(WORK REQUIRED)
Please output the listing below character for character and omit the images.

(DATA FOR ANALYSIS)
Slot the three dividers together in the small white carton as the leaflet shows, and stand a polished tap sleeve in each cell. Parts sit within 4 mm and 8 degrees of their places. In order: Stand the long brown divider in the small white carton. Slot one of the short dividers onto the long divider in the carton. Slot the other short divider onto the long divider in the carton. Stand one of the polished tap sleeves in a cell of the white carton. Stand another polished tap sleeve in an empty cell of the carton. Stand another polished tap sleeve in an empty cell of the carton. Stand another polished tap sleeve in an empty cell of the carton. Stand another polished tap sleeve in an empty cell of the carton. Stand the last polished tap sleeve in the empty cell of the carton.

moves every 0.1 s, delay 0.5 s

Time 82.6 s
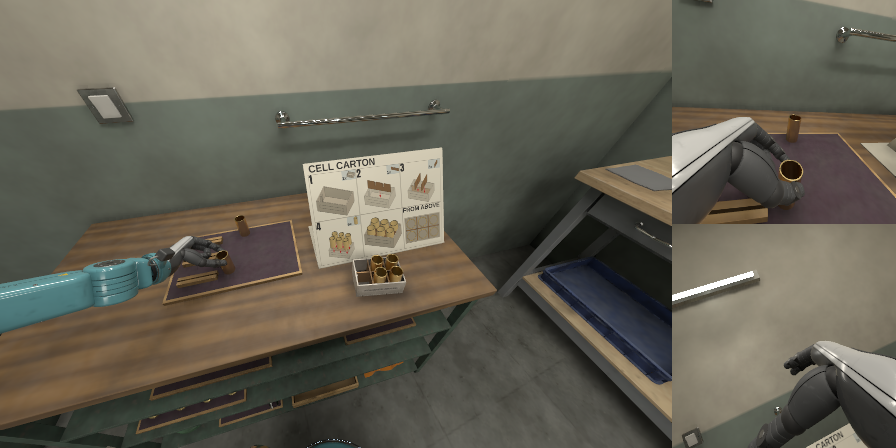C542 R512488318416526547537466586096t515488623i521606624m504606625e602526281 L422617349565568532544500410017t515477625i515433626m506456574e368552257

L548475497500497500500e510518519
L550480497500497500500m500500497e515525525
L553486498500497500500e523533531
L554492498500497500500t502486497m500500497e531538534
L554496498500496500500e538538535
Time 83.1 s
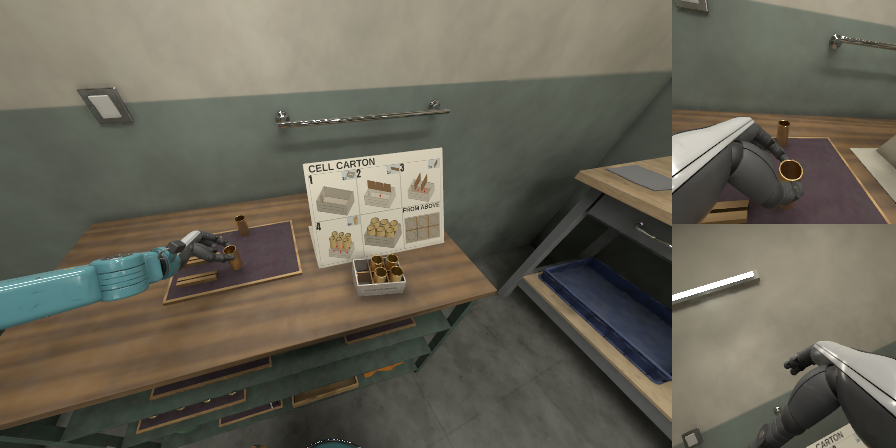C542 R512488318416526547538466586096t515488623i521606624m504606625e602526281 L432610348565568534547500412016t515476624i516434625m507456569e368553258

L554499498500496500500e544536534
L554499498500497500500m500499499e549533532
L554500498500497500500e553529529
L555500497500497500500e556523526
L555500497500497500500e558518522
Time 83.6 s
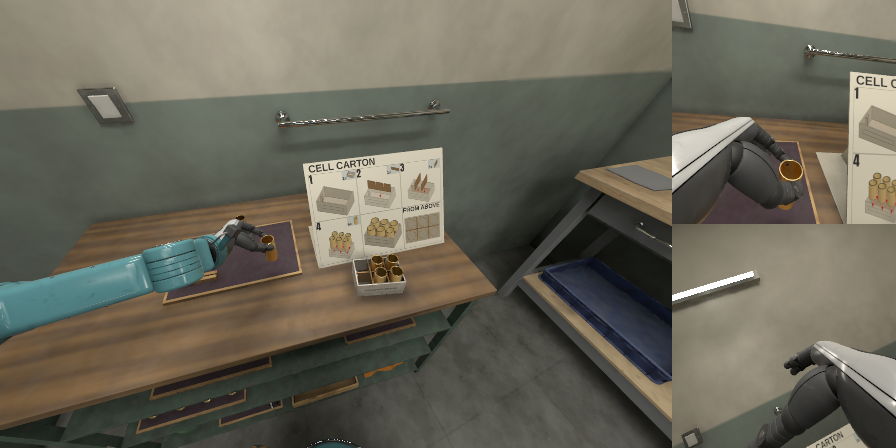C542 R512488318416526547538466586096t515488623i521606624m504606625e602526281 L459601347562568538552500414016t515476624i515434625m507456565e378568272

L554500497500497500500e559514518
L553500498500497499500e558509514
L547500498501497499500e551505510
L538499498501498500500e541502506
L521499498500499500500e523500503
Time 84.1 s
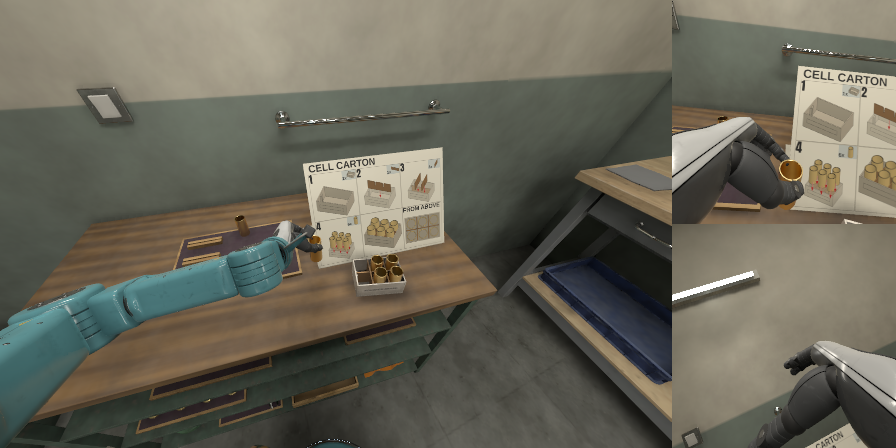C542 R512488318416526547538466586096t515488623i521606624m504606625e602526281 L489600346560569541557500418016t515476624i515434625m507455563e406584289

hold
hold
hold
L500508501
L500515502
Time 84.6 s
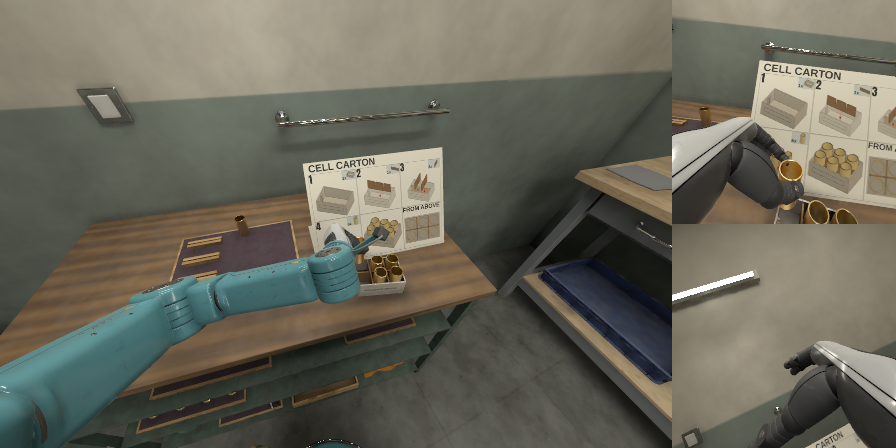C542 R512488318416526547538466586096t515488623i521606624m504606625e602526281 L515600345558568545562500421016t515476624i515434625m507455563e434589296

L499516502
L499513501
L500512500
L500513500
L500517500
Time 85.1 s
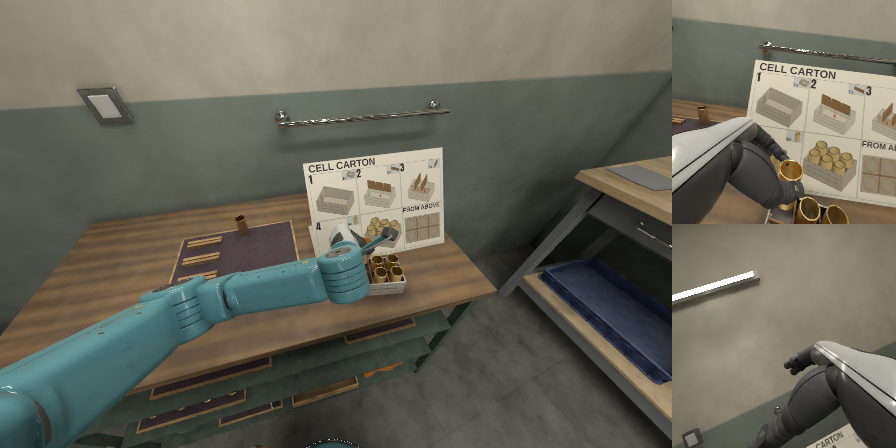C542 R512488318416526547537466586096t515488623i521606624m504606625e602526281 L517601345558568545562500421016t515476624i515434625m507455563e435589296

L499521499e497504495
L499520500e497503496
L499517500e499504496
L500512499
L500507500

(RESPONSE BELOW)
Slot the three dividers together in the small white carton as the leaflet shows, and stand a polished tap sleeve in each cell. Parts sit within 4 mm and 8 degrees of their places. In order: Stand the long brown divider in the small white carton. Slot one of the short dividers onto the long divider in the carton. Slot the other short divider onto the long divider in the carton. Stand one of the polished tap sleeves in a cell of the white carton. Stand another polished tap sleeve in an empty cell of the carton. Stand another polished tap sleeve in an empty cell of the carton. Stand another polished tap sleeve in an empty cell of the carton. Stand another polished tap sleeve in an empty cell of the carton. Stand the last polished tap sleeve in the empty cell of the carton.

moves every 0.1 s, delay 0.5 s

Time 82.6 s
C542 R512488318416526547537466586096t515488623i521606624m504606625e602526281 L422617349565568532544500410017t515477625i515433626m506456574e368552257

L548475497500497500500e510518519
L550480497500497500500m500500497e515525525
L553486498500497500500e523533531
L554492498500497500500t502486497m500500497e531538534
L554496498500496500500e538538535
Time 83.1 s
C542 R512488318416526547538466586096t515488623i521606624m504606625e602526281 L432610348565568534547500412016t515476624i516434625m507456569e368553258

L554499498500496500500e544536534
L554499498500497500500m500499499e549533532
L554500498500497500500e553529529
L555500497500497500500e556523526
L555500497500497500500e558518522
Time 83.6 s
C542 R512488318416526547538466586096t515488623i521606624m504606625e602526281 L459601347562568538552500414016t515476624i515434625m507456565e378568272

L554500497500497500500e559514518
L553500498500497499500e558509514
L547500498501497499500e551505510
L538499498501498500500e541502506
L521499498500499500500e523500503
Time 84.1 s
C542 R512488318416526547538466586096t515488623i521606624m504606625e602526281 L489600346560569541557500418016t515476624i515434625m507455563e406584289

hold
hold
hold
L500508501
L500515502
Time 84.6 s
C542 R512488318416526547538466586096t515488623i521606624m504606625e602526281 L515600345558568545562500421016t515476624i515434625m507455563e434589296

L499516502
L499513501
L500512500
L500513500
L500517500
Time 85.1 s
C542 R512488318416526547537466586096t515488623i521606624m504606625e602526281 L517601345558568545562500421016t515476624i515434625m507455563e435589296

L499521499e497504495
L499520500e497503496
L499517500e499504496
L500512499
L500507500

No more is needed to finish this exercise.